蜘蛛の子どもとはおそらくアダンソンはえとり蜘蛛の子どもだと思われる。

蜘蛛についてのステレオタイプといいますか一般的なイメージが間違ってないのであれば、蜘蛛の子とは生まれ方がえぐい。つまり母さんの背中でぶわーっと卵が孵って、いきなり世界に生まれて植えないように母さんの体を食って大きくなるというものです。

ぼくの身の回りにいる蜘蛛の子たちがそのような生まれ方をしたのかどうかはわからないが、ぼくがそれまで見ていた大人蜘蛛が母さんなんだったとしたら彼女の大きさは手を広げてもようやく1cmを越えるかどうかというものでした。

最近ぼくが見かける蜘蛛の子たちは大きさにして1mmあるかないか。横幅でいえば確実に1mmはないのだが、その程度の大きさでさえ育つのにそれなりの食べ物を要したのではないだろうか。それが母さんの体という蛋白質だったのだろうか。蜘蛛の母さんは身を挺して自分の子らをある程度の大きさにさせるために身を投げ出すのだとしたら?それがなかったらとても大量の卵があろうと即座に全滅してしまうほどの大きさにしかならないのだとしたら?それは優しさなのではないだろうか。あまりに犠牲の規模が凄まじい優しさである。

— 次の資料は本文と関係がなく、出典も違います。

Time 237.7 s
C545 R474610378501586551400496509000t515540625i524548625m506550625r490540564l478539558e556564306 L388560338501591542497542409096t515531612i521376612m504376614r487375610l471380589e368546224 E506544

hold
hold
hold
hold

斯くして、ぼくの家ではその構図がまんま当てはまったのか―――――大きな蜘蛛を見かけなくなってしまった。その代わりこのことに気づいたから書いているんだけど、天井からゆっくりとかつて大きな蜘蛛が見せたように糸を伝ってぼくの手元に恐ろしく小さな蜘蛛が落ちてくるようになった。

また彼女/彼らは洗面所の水場にも居るようになった。いくらなんでも水流に流れたら一発だと思うので助けてやりたいんだけど、助けたらその生命をやってしまうんじゃないかと思えるほど小さく、水場から離れるように仕向けることしかできない。

想像が正しいのならばたくさん繁殖してくれているんだろうから、何人か生き残ってくれと思う。水場は危険だと学ぶ余地を周囲に残してから逝けただろうか。

他の生き物の蛋白質が意図せずとも残る場所とかが蜘蛛にとって都合がいいのであれば、巨大な生き物がいる場所とは常に彼らの老廃物とともにあるため共生は自然なことであるように思う。細胞が常に入れ替わる生き物は普通に生きているだけでそのへんに細胞なり角質なりを撒き散らしてい、多分蜘蛛はそれぐらい食えるはずですね。

あんま嬉しい人はいないだろうけど、願わくばそのへんの家庭が蜘蛛にとって住みやすい場所であり続けますよう。